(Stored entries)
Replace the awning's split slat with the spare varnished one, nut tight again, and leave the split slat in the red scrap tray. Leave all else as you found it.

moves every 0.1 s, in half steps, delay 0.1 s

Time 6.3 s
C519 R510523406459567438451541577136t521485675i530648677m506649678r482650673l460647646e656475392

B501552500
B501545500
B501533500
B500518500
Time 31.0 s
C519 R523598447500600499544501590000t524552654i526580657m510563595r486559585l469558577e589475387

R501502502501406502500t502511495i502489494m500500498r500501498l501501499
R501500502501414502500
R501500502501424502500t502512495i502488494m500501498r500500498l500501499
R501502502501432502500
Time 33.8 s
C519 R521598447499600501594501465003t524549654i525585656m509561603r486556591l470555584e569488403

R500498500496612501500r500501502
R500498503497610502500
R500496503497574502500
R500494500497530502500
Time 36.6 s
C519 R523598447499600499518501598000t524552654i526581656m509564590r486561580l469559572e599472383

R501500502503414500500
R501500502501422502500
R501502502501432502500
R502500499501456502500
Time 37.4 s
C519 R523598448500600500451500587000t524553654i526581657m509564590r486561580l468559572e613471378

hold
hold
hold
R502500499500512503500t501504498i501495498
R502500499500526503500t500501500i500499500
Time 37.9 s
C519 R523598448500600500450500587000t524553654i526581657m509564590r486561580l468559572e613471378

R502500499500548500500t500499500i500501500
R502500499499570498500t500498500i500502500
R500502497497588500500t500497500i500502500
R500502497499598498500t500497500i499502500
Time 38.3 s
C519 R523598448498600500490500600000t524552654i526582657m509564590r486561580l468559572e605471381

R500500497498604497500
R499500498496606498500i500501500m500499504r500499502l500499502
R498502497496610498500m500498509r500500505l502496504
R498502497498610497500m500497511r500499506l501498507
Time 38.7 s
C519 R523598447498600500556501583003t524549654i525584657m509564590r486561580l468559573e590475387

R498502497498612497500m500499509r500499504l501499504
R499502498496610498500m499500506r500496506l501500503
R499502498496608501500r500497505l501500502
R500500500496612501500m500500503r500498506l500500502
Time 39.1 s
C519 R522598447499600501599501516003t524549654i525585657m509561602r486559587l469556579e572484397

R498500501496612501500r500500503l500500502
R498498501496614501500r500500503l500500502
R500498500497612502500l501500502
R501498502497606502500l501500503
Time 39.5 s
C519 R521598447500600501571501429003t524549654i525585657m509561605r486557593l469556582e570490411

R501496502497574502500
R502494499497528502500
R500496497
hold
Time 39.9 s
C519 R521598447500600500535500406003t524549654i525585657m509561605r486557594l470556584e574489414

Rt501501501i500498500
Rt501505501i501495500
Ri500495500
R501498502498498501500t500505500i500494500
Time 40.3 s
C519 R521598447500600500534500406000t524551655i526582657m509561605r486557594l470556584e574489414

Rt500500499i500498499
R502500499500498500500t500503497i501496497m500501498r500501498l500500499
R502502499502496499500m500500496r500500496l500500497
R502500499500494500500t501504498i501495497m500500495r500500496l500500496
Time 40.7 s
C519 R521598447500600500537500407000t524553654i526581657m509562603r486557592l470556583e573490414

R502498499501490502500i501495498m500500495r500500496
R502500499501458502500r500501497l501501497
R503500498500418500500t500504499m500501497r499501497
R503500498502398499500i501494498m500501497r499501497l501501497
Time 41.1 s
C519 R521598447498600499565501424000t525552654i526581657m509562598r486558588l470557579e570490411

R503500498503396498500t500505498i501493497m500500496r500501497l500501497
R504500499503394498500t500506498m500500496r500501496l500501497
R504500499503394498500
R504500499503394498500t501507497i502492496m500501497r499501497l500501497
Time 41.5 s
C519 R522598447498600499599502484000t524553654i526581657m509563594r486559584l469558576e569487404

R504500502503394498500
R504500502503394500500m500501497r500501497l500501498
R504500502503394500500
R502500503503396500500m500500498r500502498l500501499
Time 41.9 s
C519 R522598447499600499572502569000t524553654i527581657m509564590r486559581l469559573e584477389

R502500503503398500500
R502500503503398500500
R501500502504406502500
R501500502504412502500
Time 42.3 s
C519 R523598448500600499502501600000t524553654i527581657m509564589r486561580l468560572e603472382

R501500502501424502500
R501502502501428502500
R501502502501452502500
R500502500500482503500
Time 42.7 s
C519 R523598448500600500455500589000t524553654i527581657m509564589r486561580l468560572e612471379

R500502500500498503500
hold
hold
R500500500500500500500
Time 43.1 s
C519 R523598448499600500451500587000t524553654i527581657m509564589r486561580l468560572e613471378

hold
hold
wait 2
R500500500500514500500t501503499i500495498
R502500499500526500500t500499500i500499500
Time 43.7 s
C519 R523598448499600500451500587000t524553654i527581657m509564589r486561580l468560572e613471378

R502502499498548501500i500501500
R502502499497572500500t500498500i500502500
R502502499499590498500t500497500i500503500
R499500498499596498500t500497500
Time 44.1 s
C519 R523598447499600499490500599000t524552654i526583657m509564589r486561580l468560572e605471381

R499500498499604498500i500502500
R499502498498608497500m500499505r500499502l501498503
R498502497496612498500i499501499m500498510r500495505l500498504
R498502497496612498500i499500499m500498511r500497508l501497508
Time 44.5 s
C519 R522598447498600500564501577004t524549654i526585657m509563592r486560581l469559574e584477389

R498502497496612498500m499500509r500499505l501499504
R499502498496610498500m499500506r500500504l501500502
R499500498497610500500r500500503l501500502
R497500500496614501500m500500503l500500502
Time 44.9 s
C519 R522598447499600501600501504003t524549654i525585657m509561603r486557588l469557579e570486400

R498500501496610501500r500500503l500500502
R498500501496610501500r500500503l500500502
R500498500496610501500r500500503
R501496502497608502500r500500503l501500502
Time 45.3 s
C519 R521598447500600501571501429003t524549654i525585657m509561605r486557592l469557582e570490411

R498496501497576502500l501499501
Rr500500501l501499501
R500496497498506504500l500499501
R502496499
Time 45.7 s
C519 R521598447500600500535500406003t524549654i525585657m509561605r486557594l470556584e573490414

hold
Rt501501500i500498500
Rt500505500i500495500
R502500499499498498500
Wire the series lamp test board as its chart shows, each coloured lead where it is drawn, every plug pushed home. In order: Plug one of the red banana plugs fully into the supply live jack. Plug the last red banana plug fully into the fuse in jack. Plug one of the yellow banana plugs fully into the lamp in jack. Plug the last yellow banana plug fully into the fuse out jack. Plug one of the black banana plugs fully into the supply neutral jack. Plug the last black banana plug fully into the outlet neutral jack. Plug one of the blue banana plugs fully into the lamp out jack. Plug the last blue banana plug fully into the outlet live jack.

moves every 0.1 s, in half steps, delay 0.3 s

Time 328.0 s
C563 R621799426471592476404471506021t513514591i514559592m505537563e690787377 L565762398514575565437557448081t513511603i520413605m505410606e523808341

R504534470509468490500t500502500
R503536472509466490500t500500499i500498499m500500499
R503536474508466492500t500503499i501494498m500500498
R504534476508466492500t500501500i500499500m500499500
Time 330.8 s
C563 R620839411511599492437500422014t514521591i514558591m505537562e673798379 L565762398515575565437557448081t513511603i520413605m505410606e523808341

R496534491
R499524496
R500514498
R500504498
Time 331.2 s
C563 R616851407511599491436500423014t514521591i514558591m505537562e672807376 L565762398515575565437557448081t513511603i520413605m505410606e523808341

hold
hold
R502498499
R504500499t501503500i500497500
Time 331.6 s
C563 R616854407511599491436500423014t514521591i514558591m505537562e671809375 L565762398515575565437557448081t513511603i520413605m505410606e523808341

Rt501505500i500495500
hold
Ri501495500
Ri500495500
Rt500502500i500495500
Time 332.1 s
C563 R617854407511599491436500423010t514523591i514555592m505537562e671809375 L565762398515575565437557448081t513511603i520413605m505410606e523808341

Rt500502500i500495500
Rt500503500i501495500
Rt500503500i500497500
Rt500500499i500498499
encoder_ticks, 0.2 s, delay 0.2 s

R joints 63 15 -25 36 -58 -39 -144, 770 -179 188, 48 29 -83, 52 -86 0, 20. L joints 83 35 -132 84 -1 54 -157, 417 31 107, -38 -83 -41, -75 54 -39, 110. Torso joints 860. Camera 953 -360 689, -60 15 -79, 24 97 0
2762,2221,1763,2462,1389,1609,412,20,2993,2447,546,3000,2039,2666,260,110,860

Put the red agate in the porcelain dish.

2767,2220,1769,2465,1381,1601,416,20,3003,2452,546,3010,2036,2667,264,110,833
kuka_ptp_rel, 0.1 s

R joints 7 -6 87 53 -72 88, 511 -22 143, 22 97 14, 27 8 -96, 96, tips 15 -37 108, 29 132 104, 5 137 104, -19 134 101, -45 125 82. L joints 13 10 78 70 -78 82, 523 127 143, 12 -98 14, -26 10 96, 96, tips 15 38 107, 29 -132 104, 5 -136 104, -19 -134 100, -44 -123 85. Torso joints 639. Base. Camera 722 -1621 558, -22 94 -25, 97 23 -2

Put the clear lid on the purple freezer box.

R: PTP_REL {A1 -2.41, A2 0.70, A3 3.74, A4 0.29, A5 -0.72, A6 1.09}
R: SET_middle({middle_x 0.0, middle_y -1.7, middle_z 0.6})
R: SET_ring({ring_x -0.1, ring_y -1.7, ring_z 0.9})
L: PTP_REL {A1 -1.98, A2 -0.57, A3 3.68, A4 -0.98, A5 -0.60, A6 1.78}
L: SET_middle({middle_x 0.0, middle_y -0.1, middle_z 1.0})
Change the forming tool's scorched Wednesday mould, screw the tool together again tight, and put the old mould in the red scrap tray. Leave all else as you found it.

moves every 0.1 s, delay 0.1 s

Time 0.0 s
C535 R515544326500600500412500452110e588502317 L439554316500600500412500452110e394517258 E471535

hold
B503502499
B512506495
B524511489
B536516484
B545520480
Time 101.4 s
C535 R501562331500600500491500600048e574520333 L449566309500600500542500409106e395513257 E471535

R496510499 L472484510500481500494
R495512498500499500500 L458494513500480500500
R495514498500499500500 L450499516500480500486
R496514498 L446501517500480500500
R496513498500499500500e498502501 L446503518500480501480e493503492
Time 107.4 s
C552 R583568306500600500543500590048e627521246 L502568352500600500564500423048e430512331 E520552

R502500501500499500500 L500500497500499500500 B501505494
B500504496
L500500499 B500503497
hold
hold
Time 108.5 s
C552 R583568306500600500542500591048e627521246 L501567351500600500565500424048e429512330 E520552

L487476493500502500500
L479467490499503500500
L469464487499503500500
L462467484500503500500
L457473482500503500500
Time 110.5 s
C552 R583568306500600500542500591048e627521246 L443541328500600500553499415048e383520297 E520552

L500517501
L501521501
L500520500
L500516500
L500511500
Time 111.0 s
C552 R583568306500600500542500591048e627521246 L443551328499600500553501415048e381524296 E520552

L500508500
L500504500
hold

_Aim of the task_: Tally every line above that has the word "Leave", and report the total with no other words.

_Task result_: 2